For building the external interfaces just do:

make matlab       # Set MATLAB=/path/Matlab/bin/matlab MEX=/path/Matlab/bin/mex if needed
make matlab-cuda  # Requires to set CUDADIR and MAGMADIR
make octave
make python
make R_install

We provide packages of the released version for R (see R PRIMME):

install.packages('PRIMME')

and Python (see Python primme):

pip install numpy   # if numpy is not installed yet
pip install scipy   # if scipy is not installed yet
pip install future  # if using python 2
conda install mkl-devel # if using Anaconda Python distribution
pip install primme

C Library Interface

To compute few eigenvalues and eigenvectors from a real symmetric matrix call:

int dprimme(double *evals, double *evecs, double *resNorms,
            primme_params *primme);

The call arguments are:

  • evals, array to return the found eigenvalues;
  • evecs, array to return the found eigenvectors;
  • resNorms, array to return the residual norms of the found eigenpairs; and
  • primme, structure that specify the matrix problem, which eigenvalues are wanted and several method options.
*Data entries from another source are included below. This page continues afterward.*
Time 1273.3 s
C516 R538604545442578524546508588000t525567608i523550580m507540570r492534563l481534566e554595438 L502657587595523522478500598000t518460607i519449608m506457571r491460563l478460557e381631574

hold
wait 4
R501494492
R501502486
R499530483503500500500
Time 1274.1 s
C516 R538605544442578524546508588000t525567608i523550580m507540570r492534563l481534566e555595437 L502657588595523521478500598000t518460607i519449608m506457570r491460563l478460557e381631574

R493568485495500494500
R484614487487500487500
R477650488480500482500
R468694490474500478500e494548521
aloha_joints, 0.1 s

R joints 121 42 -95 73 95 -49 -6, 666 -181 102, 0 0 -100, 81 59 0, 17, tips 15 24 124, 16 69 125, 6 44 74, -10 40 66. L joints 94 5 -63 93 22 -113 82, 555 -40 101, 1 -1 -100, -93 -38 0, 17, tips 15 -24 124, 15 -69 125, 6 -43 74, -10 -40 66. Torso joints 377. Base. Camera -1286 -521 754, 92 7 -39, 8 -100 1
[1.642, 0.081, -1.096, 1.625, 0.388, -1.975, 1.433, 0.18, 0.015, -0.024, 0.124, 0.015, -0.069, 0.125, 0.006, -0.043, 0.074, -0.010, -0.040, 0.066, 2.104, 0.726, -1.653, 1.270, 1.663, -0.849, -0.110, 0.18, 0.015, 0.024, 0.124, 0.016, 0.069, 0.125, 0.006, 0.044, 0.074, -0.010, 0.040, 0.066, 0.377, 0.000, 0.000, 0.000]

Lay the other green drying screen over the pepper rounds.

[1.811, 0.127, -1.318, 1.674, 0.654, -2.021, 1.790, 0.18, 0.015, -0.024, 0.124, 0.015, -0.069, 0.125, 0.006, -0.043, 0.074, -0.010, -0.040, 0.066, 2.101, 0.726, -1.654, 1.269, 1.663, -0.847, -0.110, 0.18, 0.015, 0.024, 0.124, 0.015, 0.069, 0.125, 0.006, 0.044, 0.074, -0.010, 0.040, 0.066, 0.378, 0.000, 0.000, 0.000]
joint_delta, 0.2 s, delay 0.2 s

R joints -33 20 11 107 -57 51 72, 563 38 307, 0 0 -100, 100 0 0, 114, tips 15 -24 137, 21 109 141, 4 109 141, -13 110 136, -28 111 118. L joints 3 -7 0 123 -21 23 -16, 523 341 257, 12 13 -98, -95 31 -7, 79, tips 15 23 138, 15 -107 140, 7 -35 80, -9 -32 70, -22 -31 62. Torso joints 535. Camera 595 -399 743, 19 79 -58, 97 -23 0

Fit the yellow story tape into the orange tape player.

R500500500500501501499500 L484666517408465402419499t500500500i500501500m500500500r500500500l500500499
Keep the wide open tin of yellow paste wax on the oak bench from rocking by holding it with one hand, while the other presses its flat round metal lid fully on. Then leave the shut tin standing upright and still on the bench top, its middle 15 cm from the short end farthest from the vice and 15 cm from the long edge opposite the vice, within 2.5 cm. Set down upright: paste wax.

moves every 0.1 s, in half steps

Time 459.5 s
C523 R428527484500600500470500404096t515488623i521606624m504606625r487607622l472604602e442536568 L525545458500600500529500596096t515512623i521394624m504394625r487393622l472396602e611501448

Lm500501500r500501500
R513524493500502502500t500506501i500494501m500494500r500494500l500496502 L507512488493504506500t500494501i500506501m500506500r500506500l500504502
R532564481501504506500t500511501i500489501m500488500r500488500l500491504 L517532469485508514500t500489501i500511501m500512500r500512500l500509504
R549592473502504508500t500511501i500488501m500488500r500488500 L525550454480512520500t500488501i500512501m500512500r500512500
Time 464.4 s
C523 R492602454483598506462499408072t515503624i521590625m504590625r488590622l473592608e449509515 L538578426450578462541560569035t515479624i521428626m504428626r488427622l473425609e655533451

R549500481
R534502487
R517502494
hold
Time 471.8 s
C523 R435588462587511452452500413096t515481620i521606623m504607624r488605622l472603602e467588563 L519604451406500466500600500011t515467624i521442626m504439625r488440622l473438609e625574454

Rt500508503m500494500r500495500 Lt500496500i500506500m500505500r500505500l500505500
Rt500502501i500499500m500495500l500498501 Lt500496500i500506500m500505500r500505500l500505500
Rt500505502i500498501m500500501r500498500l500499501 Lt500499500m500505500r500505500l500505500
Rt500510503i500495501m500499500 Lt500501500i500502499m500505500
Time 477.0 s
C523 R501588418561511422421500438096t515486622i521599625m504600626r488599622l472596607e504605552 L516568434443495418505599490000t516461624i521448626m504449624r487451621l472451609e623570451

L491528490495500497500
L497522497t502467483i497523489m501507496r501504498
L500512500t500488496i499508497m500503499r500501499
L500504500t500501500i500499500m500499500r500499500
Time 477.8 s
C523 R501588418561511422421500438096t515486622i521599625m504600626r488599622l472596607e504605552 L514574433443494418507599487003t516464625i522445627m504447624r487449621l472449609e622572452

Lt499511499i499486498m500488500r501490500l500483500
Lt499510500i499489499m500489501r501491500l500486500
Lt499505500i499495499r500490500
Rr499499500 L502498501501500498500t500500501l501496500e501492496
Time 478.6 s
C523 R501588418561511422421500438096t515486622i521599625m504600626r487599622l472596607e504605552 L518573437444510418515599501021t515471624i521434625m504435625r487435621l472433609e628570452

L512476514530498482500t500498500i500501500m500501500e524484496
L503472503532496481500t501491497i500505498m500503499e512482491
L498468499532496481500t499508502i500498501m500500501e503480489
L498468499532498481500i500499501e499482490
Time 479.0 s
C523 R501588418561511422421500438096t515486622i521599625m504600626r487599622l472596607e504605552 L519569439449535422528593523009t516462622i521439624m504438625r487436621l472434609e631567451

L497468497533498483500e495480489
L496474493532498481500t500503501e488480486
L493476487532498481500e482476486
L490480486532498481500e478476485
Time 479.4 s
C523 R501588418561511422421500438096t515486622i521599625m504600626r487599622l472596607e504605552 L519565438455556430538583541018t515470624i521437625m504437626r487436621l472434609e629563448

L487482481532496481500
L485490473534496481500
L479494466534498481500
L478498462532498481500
To compute few singular values and vectors from a matrix call:

int dprimme_svds(double *svals, double *svecs, double *resNorms,
            primme_svds_params *primme_svds);

The call arguments are:

  • svals, array to return the found singular values;
  • svecs, array to return the found vectors;
  • resNorms, array to return the residual norms of the triplets; and
  • primme_svds, structure that specify the matrix problem, which values are wanted and several method options.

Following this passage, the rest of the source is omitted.